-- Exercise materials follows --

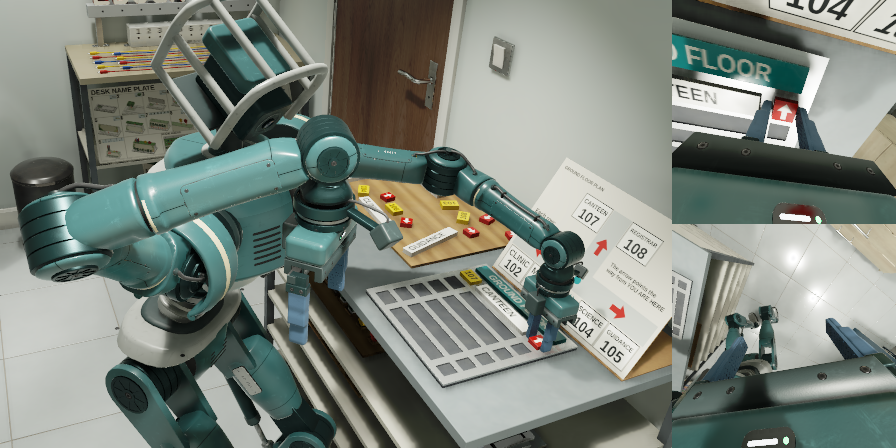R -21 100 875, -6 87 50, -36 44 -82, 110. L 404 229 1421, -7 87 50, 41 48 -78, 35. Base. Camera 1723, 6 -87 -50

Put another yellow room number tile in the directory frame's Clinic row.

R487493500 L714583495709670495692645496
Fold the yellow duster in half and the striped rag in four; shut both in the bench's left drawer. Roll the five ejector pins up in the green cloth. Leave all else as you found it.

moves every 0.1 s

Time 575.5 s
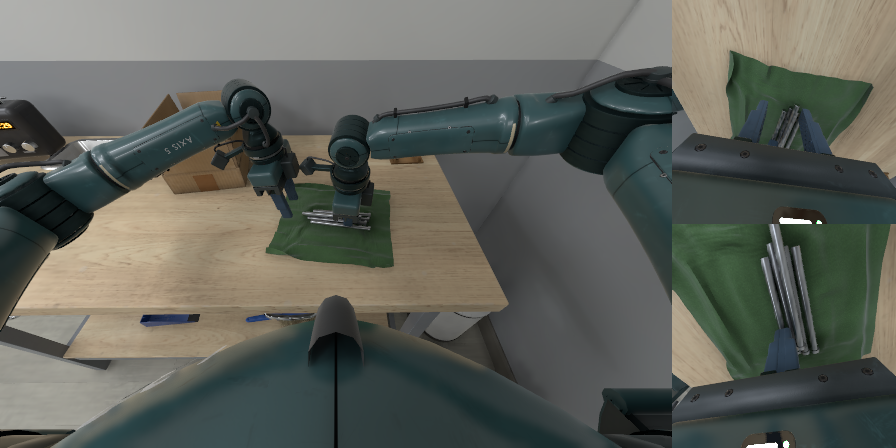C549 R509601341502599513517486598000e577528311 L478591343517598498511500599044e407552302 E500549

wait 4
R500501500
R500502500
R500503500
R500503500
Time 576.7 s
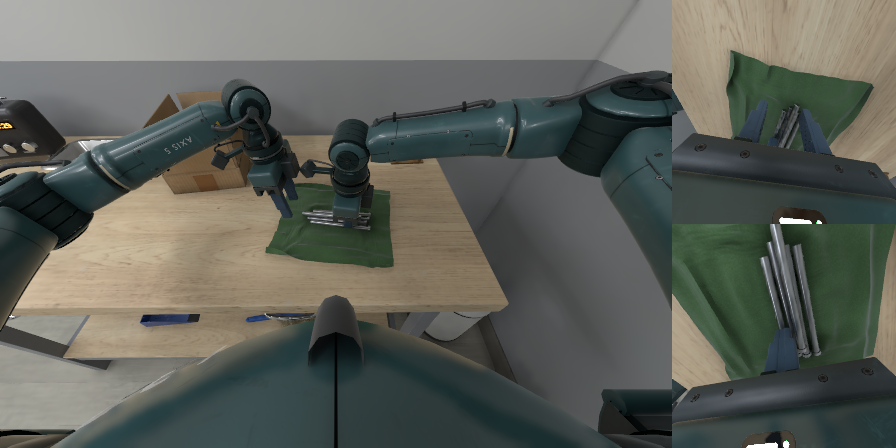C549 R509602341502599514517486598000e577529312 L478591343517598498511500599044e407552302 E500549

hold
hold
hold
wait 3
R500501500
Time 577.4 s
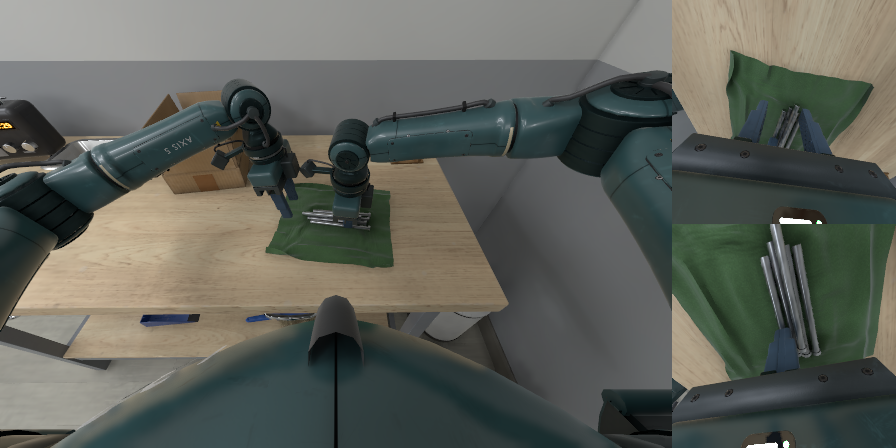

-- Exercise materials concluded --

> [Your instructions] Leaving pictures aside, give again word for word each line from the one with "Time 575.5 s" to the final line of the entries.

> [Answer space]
Time 575.5 s
C549 R509601341502599513517486598000e577528311 L478591343517598498511500599044e407552302 E500549

wait 4
R500501500
R500502500
R500503500
R500503500
Time 576.7 s
C549 R509602341502599514517486598000e577529312 L478591343517598498511500599044e407552302 E500549

hold
hold
hold
wait 3
R500501500
Time 577.4 s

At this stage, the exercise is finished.